The lower part of Alfonso’s face is caught by a wavering circle of light. His lips are parted in a smile or a grimace—impossible to say which.

“He got his steward to beat me. I couldn’t sit down for three days. He told me it was so I should always remember that I must never let sentiment get in the way of necessary action.”

She considers this advice, dispensed by a deceased father: sentiment and necessary action. Could the two, she wants to ask, not coexist? Has necessary action ever been dictated by emotion? Could the heart not have a say? As she lifts her cup to take a sip of wine, she pictures him as a small boy, in a sun-shot clearing, watching transfixed as a boar truffles for food, trailed by three offspring, their tiny hoofs treading down the soil. Then she sees him being beaten while his father watches.

“My father,” Lucrezia hears herself say, “keeps animals—exotic creatures—at the palazzo. He has a menagerie in the basement.”

“Ah,” Alfonso says. “I have heard of this. Did you ever see them fight?”

“No. He never…That was only for visitors. And perhaps my brothers, I don’t know. He let us visit, my older siblings and me, when I was a little girl. I was very pleased to be included, that he considered me old enough—all my younger brothers were left behind in the nursery. There was a tigress, you see, and I—”

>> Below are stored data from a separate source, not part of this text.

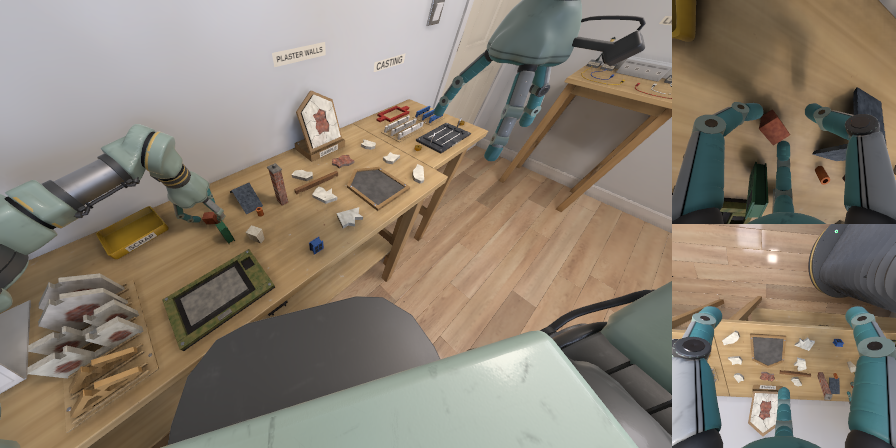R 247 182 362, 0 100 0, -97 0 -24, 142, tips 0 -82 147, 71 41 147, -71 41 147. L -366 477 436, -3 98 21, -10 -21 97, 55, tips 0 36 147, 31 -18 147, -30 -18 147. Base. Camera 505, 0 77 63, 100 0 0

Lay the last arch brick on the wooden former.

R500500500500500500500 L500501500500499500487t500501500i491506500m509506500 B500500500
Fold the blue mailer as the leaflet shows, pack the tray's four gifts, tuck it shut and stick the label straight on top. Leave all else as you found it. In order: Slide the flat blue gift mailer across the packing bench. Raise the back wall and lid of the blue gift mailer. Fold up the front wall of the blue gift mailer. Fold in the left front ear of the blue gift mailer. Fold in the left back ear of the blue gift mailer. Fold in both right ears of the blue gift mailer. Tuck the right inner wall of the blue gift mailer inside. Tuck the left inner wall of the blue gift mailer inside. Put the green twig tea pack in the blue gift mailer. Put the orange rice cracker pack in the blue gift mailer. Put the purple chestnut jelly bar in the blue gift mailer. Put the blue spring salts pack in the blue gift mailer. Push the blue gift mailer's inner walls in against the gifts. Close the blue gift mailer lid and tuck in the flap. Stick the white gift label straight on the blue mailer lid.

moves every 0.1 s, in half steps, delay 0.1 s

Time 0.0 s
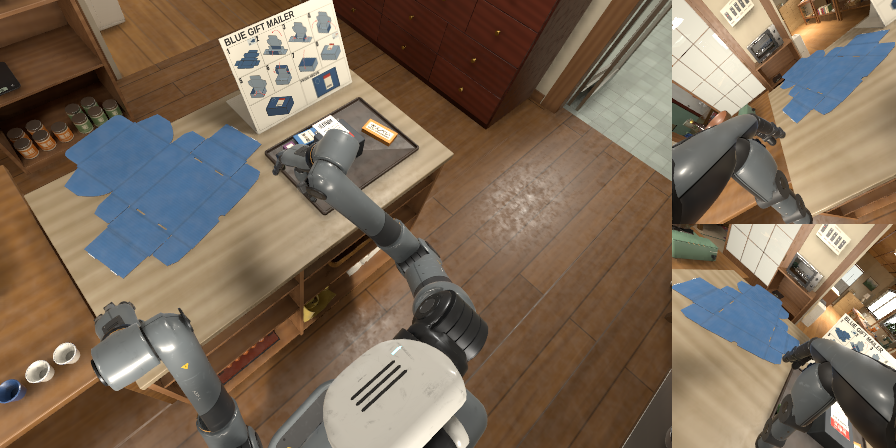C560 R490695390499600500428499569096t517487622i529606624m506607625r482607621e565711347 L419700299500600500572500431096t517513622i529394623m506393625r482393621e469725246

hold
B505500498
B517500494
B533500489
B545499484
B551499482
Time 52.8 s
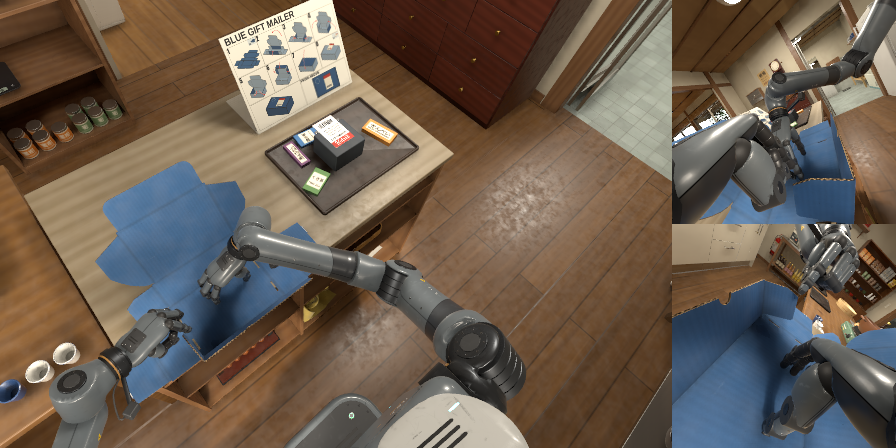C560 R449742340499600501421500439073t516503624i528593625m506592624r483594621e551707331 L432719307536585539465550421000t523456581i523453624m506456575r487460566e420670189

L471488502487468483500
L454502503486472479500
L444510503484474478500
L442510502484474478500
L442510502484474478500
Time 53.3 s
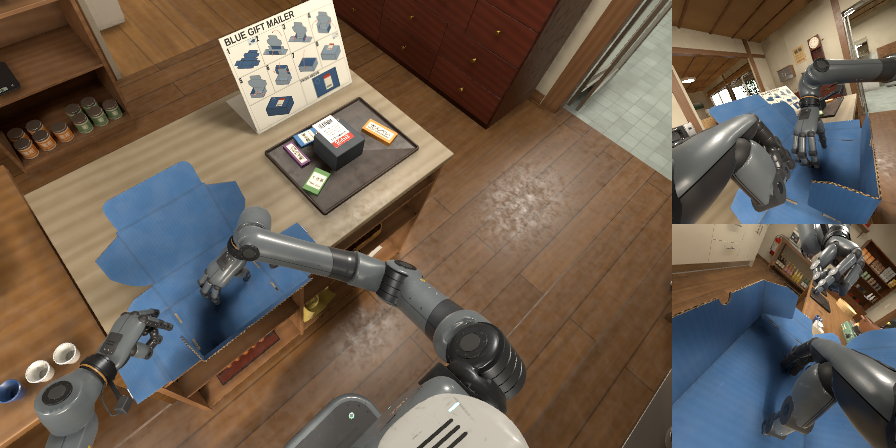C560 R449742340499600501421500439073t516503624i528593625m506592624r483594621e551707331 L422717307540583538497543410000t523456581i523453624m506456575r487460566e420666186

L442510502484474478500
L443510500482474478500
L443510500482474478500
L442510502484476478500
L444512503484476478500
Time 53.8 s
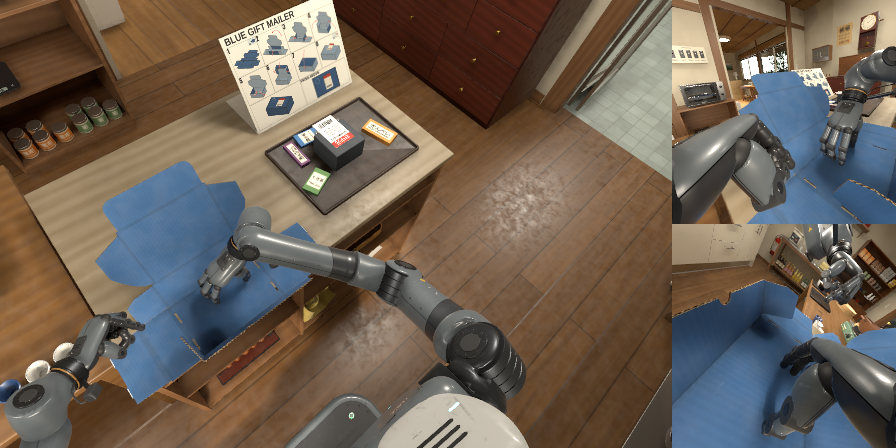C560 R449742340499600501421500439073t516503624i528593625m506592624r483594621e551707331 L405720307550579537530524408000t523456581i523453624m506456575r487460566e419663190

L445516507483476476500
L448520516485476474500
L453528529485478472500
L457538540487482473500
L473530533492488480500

Lucrezia breaks off; she may already have said too much. And why is she saying these things? She never talks about the tigress; she never has and never will.

Alfonso, leaning forward into the light, is regarding her with interest, his eyes moving about her face in that way he has, gathering information and insights. What might this mean? he is thinking. She is sure of it. This story is about a tiger, yes, but what is she really telling me? And why the hesitation? What is she hiding?

She could tell him everything, she knows. From the fiery feel of the fur to the crack of the iron bar on her wrist as she was dragged away. She could describe for him the foetid air of the menagerie, the shackled ankles of the bear. She could tell him that a few weeks after their visit to the Sala dei Leoni she plucked up the courage to approach her father during a music lesson, which he sometimes attended, if he could spare the time, and ask him if she could see the animal again, and her father had ripped open her heart, with words like blades.

Unfortunately, he had said, with apparent unconcern, the tiger has been killed.

Killed? Lucrezia echoed, as if she couldn’t make sense of the word, as if it was from a language she hadn’t yet encountered. How could such a creature die, be extinguished, when it was the distillation of life itself? It was impossible.

The lion and lioness, her father explained, had set upon the tiger together. A careless servant left the interconnecting doors of their cages open. The beast fought bravely, he added, turning over the page of music he was looking at, injuring both lions rather badly. The tiger battled for life, but in the end the two lions were too much and they overpowered her. The servants were unable to separate them, he said, with a shrug of annoyance. And, what’s more, the pelt was ruined, so it couldn’t even be taken from the carcass, which had greatly disappointed Lucrezia’s mother.

She could confide in Alfonso that she was taken ill that afternoon. The physician was called; he bled her, he laid a poultice on her chest, he administered a sedative, and a tincture of valerian. He diagnosed a fever of the nerves and put her in quarantine on a lower floor. It was difficult to know, he regretted to say, whether or not Lucrezia would survive.